5. The chilled water temperature difference control method according to claim 4, characterized in that, Also includes: The method for controlling the opening degree of the interlayer valve to increase or decrease is as follows: the opening degree of the interlayer valve is increased or decreased by a preset step length frequency every preset step length interval.

6. The chilled water temperature difference control method according to claim 1, characterized in that, The method involves detecting the chilled water temperature difference between the inter-floor water supply pipe and the terminal return pipe to obtain a third water temperature difference, and adjusting the opening of the terminal valve between the inter-floor water supply pipe and the terminal return pipe based on the change of the third water temperature difference, so as to control the third water temperature difference to be maintained within a third preset water temperature difference range, including: The third water temperature difference is obtained by detecting the chilled water temperature difference between the inter-floor water supply pipe and the terminal return pipe; When the third water temperature difference is greater than the third preset water temperature difference range, the opening of the end valve is increased until the third water temperature difference drops to the third preset water temperature difference range or the opening of the end valve reaches the maximum level. When the third water temperature difference is less than the third preset water temperature difference range, the opening of the end valve is controlled to decrease until the third water temperature difference rises to the third preset water temperature difference range or the opening of the end valve reaches the minimum position.

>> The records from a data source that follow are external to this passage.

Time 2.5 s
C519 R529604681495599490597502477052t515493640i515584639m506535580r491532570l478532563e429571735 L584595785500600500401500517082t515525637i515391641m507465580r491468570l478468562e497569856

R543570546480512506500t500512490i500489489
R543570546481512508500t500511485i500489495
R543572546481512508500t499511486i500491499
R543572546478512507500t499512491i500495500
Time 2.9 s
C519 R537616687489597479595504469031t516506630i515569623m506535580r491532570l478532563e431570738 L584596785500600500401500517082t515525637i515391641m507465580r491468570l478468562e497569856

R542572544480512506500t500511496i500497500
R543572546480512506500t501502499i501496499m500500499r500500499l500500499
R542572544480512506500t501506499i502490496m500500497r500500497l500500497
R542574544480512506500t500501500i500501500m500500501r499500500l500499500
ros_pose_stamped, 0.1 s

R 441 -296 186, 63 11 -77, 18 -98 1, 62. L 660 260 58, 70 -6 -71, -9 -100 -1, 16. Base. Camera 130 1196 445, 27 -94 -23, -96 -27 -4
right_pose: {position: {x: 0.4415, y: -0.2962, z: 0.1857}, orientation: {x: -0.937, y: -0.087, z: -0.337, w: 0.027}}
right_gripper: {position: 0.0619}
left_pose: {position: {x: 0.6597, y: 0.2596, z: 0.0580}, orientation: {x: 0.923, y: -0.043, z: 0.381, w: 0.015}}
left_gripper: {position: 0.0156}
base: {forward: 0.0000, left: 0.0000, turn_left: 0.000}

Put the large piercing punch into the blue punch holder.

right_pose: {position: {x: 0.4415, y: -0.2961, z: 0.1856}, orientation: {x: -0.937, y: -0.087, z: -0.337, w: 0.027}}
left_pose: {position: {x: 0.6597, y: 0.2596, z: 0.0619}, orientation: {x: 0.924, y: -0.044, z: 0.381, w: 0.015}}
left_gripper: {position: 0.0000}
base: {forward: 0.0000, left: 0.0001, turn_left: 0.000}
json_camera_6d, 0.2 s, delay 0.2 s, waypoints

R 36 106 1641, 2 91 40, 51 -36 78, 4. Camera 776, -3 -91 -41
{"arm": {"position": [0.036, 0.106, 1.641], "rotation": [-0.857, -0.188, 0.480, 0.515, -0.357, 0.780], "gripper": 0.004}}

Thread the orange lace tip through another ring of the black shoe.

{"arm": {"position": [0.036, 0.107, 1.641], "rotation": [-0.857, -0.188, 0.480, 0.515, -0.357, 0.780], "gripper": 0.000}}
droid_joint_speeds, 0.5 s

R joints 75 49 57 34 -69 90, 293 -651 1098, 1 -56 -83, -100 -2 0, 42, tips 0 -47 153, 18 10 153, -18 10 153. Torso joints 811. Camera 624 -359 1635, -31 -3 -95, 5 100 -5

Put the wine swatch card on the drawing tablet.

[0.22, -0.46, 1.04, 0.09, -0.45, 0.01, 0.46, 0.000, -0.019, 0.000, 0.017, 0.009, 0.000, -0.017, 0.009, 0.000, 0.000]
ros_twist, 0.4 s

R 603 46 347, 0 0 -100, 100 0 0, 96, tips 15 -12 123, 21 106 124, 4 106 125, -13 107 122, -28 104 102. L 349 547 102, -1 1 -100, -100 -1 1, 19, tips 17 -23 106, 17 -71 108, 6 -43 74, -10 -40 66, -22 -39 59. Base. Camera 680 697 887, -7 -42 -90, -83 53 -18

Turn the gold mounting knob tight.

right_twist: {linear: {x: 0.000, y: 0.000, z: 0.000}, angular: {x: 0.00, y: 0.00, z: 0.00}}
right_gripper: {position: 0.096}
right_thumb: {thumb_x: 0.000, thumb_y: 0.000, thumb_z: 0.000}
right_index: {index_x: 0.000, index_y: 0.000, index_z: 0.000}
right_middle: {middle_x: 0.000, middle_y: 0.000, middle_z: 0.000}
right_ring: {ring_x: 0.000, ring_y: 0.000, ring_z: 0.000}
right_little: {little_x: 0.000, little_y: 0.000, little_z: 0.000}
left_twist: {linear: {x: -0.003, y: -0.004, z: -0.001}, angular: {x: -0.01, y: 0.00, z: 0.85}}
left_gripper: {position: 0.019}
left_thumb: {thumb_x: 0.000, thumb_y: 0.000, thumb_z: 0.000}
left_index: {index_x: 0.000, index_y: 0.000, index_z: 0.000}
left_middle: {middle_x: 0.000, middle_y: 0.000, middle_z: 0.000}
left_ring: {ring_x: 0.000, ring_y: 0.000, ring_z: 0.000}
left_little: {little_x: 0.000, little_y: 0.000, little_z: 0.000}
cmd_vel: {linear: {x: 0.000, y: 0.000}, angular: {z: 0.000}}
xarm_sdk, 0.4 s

7. The chilled water temperature difference control method according to claim 6, characterized in that, Also includes: The method for controlling the opening degree of the end valve to increase or decrease is as follows: the opening degree of the end valve is increased or decreased by one level at each preset step time interval.

8. A chilled water temperature difference control device, characterized in that, include: The first control unit is used to detect the temperature difference between the chilled water outlet and the chilled water return of the cooling tower, obtain the first water temperature difference, and adjust the operating frequency of the main water pump in the cooling tower based on the change of the first water temperature difference, so as to control the first water temperature difference to be maintained within the first preset water temperature difference range. The second control unit is used to detect the chilled water temperature difference between the inter-layer water supply pipe and the inter-layer water return pipe, obtain the second water temperature difference, and adjust the opening of the inter-layer valve between the inter-layer water supply pipe and the inter-layer water return pipe based on the change of the second water temperature difference, so as to control the second water temperature difference to be maintained within the second preset water temperature difference range. The third control unit is used to detect the chilled water temperature difference between the inter-floor water supply pipe and the terminal return water pipe, obtain the third water temperature difference, and adjust the opening of the terminal valve between the inter-floor water supply pipe and the terminal return water pipe based on the change of the third water temperature difference, so as to control the third water temperature difference to be maintained within the third preset water temperature difference range.

9. A computer device comprising a memory, a processor, and a computer program stored in the memory and executable on the processor, characterized in that, When the processor executes the computer program, it implements the chilled water temperature difference control method as described in any one of claims 1 to 7.

10. A computer-readable storage medium, characterized in that, The computer-readable storage medium stores a computer program that, when executed by a processor, causes the processor to perform the chilled water temperature difference control method as described in any one of claims 1 to 7.